Critiques littéraires Récit

Nada Moghaizel : le parler mimosa

Nada Moghaizel : le parler mimosa

D.R.

Hors texte, dans la marge parfois délimitée en rouge sur le territoire quadrillé des pages, frontière interdite aux écoliers, Nada Moghaizel prend le lecteur par la main. « On chuchote, dans la marge, on ose des pas de côté, des liens improbables. » La marge est le lieu heureux où l’écrivaine engage des conversations silencieuses avec les livres, le monde et ceux qui veulent bien l’entendre. Petite revanche de l’adulte, devenue professeure et doyenne honoraire en sciences de l’éducation, offerte à l’enfant qu’elle fut, souvent « retenue » pour rectifier sa propension à étaler son écriture au-delà de la limite réservée au maître. Ceux qui lisent avec un crayon le savent, la marge est cet espace magique où l’on s’approprie le texte où l’on marque ce qui fait écho en soi, où l’on interroge sans attendre de réponse. Mais la marge est aussi la part d’ombre où l’on cultive sa différence et s’autorise, comme elle le dit joliment, à « penser contre ce qui semble indiscutable ». Loin des observations en rouge ou vert dont elles sont constellées dans les cahiers des apprenants, les marges de Nada Moghaizel aspirent au parler mimosa : « Le mimosa parle en jaune velouté, comme le soleil », écrit-elle. Cette langue feutrée, bienveillante, chante en vous tout au long de ce recueil de textes en apparence épars mais qui ressortent d’une même tribu : « Écrits dans la marge ».

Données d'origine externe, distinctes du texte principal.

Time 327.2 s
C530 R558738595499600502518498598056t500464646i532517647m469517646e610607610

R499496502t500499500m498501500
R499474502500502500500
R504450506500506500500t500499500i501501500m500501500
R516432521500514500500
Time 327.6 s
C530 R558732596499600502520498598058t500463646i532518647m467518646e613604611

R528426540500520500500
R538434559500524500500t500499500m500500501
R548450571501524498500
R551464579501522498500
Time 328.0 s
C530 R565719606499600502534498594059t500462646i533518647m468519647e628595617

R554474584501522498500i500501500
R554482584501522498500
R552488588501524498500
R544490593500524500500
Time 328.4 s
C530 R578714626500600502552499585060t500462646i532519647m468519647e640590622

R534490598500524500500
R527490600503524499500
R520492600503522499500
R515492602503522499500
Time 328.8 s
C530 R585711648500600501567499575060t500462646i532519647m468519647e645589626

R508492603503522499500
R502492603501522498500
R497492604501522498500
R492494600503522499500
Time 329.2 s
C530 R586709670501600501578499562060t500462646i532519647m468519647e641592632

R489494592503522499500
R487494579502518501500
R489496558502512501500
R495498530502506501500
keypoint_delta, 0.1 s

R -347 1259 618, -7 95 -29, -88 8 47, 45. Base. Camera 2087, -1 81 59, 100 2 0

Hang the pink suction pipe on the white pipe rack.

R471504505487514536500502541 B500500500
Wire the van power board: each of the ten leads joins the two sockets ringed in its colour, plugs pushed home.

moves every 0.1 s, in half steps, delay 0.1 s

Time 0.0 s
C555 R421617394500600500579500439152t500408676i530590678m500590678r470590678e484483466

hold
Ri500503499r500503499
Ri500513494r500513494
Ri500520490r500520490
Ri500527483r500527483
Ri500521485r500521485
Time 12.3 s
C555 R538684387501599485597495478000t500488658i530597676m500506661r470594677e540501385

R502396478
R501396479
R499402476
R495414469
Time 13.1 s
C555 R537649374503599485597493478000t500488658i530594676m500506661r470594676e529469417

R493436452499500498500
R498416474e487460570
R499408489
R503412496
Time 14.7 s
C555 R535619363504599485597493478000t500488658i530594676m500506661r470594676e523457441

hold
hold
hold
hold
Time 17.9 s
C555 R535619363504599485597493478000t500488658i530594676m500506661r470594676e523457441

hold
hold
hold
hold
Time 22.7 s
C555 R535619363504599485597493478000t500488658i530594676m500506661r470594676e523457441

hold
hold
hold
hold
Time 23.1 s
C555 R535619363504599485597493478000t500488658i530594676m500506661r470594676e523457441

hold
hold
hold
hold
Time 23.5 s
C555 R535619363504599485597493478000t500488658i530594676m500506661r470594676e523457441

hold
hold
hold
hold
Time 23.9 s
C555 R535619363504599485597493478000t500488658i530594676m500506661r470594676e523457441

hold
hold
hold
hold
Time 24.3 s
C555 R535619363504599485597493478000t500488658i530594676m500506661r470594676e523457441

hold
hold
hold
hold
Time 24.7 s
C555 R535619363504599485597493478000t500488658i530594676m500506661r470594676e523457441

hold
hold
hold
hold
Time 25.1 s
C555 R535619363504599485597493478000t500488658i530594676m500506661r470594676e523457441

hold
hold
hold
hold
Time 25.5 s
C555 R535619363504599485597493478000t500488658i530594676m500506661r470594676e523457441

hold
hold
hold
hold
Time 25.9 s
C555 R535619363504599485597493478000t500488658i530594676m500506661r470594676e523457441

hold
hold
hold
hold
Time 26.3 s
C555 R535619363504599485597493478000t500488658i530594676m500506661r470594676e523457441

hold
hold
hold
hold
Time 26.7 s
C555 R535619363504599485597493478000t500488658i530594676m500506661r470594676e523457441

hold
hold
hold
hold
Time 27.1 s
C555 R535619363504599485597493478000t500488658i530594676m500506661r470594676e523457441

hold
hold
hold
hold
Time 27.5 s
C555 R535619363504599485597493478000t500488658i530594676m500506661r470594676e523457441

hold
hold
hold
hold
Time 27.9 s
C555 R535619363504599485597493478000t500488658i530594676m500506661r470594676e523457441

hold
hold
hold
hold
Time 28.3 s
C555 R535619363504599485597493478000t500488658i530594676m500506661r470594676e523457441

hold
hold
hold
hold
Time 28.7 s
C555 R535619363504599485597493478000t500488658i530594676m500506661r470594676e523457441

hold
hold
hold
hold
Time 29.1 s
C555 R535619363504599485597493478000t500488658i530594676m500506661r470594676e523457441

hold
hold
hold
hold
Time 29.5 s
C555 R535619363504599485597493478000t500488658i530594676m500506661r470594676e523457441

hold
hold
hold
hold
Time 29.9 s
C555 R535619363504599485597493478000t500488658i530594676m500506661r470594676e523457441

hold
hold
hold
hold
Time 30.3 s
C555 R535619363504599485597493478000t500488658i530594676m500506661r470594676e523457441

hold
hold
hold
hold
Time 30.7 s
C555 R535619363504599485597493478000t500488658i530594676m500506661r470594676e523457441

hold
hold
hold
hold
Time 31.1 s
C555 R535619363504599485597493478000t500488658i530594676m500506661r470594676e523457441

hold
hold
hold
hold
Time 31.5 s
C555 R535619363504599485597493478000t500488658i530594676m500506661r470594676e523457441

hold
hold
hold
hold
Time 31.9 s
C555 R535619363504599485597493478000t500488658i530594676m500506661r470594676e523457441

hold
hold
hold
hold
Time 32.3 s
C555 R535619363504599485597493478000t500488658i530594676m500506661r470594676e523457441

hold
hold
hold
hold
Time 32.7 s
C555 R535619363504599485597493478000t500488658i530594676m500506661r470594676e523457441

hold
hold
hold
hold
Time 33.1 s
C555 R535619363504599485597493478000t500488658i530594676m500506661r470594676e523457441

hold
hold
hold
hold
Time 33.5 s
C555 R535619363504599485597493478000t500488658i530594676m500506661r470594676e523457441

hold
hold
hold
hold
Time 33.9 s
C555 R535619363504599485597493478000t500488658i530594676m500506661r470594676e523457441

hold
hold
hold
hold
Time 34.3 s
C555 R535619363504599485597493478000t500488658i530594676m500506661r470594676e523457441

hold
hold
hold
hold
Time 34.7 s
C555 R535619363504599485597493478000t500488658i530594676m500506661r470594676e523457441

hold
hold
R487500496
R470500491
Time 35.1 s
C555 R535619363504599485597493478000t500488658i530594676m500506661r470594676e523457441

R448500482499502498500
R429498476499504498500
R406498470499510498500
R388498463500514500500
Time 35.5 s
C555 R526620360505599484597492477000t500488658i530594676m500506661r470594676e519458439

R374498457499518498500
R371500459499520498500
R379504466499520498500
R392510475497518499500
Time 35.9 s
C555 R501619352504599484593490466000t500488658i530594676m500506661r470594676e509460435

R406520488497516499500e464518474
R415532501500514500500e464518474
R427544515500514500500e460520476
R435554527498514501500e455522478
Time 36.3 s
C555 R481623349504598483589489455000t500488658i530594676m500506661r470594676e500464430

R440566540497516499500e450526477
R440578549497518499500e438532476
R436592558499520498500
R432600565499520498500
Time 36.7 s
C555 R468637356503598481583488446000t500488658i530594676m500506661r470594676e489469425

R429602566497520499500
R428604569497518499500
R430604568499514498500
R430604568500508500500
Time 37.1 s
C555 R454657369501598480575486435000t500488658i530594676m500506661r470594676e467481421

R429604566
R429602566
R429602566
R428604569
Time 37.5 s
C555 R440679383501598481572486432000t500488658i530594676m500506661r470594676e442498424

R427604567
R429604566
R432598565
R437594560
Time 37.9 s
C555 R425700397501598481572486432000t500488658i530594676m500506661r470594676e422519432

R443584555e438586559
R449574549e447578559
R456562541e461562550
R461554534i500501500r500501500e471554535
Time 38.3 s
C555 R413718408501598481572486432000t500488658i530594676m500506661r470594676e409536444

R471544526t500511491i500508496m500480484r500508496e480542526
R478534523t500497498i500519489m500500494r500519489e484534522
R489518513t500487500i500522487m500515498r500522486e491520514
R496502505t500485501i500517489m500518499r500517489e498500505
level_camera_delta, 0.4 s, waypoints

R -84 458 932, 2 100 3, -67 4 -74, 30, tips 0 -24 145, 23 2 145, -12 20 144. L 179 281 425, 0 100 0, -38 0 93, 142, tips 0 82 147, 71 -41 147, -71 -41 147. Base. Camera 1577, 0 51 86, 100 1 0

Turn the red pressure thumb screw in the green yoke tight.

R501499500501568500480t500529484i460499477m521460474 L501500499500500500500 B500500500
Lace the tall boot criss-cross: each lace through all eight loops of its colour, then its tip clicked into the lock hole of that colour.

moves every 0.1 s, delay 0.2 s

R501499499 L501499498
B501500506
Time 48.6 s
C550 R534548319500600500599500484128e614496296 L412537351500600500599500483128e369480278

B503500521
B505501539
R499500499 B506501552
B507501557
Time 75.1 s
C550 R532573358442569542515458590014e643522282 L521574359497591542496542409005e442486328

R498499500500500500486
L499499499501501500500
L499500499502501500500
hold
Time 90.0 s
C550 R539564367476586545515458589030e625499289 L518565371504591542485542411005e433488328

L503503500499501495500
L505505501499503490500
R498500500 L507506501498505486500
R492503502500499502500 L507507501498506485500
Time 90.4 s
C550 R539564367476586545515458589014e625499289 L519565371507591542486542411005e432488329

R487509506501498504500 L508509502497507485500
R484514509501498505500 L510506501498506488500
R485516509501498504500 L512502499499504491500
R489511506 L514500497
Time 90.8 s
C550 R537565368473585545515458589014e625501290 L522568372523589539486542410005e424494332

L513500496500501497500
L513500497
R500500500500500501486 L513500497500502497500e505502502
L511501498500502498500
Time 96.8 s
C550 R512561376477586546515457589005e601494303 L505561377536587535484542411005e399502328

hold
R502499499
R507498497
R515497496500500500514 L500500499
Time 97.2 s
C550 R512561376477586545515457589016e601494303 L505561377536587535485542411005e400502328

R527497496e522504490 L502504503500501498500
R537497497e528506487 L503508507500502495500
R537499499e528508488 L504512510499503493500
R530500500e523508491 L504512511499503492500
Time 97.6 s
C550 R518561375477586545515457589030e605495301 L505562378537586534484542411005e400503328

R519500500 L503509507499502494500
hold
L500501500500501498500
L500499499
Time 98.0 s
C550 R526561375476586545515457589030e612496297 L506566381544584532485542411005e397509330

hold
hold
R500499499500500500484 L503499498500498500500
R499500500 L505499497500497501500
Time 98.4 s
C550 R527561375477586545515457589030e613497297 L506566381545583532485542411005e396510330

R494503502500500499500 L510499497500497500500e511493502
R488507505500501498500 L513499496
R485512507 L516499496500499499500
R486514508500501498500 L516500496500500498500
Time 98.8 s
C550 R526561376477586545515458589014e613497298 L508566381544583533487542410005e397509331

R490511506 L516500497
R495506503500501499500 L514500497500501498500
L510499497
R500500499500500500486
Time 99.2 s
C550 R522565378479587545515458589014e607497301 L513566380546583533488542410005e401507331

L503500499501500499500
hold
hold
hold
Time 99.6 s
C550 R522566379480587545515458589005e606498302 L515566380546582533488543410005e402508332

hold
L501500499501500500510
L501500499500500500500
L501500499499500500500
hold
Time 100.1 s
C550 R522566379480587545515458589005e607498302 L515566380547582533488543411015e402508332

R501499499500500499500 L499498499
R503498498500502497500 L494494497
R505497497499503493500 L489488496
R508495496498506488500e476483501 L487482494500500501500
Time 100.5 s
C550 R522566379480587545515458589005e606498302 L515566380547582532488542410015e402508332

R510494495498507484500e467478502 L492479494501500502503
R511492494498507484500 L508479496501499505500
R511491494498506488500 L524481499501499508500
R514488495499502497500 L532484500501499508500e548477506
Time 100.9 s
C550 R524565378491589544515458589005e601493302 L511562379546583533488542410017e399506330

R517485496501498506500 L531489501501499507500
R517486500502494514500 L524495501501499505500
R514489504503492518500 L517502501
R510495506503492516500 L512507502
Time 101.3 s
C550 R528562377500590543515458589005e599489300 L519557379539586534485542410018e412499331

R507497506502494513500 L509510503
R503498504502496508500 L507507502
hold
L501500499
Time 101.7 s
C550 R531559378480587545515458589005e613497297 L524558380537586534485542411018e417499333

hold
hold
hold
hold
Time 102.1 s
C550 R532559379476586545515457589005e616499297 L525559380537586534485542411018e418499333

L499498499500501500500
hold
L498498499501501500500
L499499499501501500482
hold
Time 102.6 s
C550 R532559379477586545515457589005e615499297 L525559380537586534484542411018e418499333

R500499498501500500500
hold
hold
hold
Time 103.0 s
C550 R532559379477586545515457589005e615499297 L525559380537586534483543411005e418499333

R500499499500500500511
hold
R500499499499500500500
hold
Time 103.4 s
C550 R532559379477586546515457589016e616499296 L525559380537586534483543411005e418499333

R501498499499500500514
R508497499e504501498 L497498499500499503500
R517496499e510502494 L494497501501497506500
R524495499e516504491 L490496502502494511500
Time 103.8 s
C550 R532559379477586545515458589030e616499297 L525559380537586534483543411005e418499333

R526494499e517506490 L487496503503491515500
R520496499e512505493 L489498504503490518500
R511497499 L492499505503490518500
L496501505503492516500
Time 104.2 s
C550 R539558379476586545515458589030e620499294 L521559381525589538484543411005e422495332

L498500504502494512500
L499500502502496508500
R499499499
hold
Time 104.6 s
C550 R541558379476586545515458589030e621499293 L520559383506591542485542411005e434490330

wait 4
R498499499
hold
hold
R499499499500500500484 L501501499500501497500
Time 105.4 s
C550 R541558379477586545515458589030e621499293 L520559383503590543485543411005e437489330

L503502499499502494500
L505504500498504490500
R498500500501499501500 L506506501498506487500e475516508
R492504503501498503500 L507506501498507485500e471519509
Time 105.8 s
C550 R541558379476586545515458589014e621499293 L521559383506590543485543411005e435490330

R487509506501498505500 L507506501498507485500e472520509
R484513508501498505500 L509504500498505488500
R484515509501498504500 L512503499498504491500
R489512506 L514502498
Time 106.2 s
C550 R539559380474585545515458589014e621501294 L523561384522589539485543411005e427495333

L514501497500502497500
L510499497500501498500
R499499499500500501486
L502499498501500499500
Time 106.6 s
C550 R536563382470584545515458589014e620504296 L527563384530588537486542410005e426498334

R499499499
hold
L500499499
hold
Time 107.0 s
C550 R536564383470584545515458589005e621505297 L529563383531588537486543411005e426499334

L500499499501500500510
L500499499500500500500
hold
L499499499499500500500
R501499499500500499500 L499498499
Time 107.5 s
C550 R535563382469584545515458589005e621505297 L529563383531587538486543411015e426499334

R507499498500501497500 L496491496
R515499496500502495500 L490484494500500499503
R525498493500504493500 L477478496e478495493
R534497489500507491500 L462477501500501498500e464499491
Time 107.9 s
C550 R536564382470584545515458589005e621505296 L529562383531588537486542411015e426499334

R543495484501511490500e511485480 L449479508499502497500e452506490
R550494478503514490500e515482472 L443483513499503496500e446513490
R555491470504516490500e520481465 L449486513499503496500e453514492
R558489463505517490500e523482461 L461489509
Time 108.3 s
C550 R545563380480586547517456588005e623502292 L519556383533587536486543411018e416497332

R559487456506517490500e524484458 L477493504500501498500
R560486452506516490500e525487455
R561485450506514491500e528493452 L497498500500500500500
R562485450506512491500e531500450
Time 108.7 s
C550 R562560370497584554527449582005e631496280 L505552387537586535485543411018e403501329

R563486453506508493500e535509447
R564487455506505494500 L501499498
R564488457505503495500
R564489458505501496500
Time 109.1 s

Comme le veut la règle de ce jeu de hasard, des citations relevées dans d’autres marges viennent irriguer les contemplations des marges devenues textes bruts (plain text), ici livrées à notre lecture. Un vagabondage paisible trace son itinéraire d’une réflexion à l’autre. Et le lecteur se retrouve soi-même, crayon à la main, annotant les marges de ces marges où d’autres marges se mêlent. L’éducatrice en l’écrivaine montre des manières d’apprendre et de déchiffrer le monde. Les langues, par exemple, qui deviennent des points de vue, avec leurs manières particulières d’appréhender les genres et le temps. Des personnages apparaissent en ombres chinoises, déposent leurs sagesses et passent leur chemin : une marraine « qui inventait des réponses nouvelles avec des textes très anciens », un médecin de campagne qui guérissait les maux du corps avec des chefs-d’œuvre de la musique ou de la littérature. On s’arrêtera longtemps sur les « phrases lentes et souveraines » d’un texte sur la poésie où l’auteur donne à observer, in vivo et par l’exemple, le fonctionnement du cerveau quand il est augmenté par l’intelligence de l’autre et comment chaque notion qui s’y dépose s’accroche à une autre pour développer un savoir : « Nos intelligences se fécondent. » Où l’auteure s’incline devant la poésie, ce « silence qui parle », une phrase d’Eugène Guillevic. Encore le souverain « parler mimosa ».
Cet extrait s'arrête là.